Oct 9, 2011
tom

How Windows choose what network adapter to use when redundant adapters are available?

Question

I have a following configuration: two Windows Server 2008 non-virtual machines (a database server and an application server) are connected to the same network through two network adapters, a fast one (1 Gbps), and a slow one (100 Mbps). They have a different IP, but share the same configuration.

The schema of the network installation

The application server requests data from another server either from the database or from file shares. It connects to the shares using the machine name: \DataServer01<FileName>. The first IP associated with \DataServer01 in DNS server is 192.168.1.19 (used by 1 Gbps adapter). I want it to be used every time, and the slow one to be used only if the fast one fails.
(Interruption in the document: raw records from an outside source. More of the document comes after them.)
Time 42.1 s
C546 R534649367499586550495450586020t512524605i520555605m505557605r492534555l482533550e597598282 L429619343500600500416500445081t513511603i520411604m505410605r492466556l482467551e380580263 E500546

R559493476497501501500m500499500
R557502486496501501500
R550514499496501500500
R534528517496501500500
Sometimes, the application server downloads the files from the share at the maximum speed, but sometimes, the transfer still uses the fast 192.168.1.22 at application server side, but the slow 192.168.1.18 at database server side, limiting the speed to ≈11 MB/s.

I don’t have precise metrics, but from what I’ve seen, I imagine that it fails to use the default connection half of the time, randomly.

If I specify \192.168.1.19<FileName> instead of \DataServer01<FileName>, everything works well and at maximum speed.

How to diagnose what’s happening? Is there a policy which forces Windows to choose random network adapters when sending files from a share? Are there settings to check in DNS server (a role of Windows Server 2008)?

Answer

As devicenull said, this is a problem of name resolution.

What I suspect is happening is that you are using NetBIOS name resolution. Without a WINS server running on the network, this name resolution works via network broadcast.

Whichever card on the server happens to reply to this broadcast first is the one that will get used, until the name resolution cache entry expires (10 or 15 minutes I think), and then there will be another broadcast.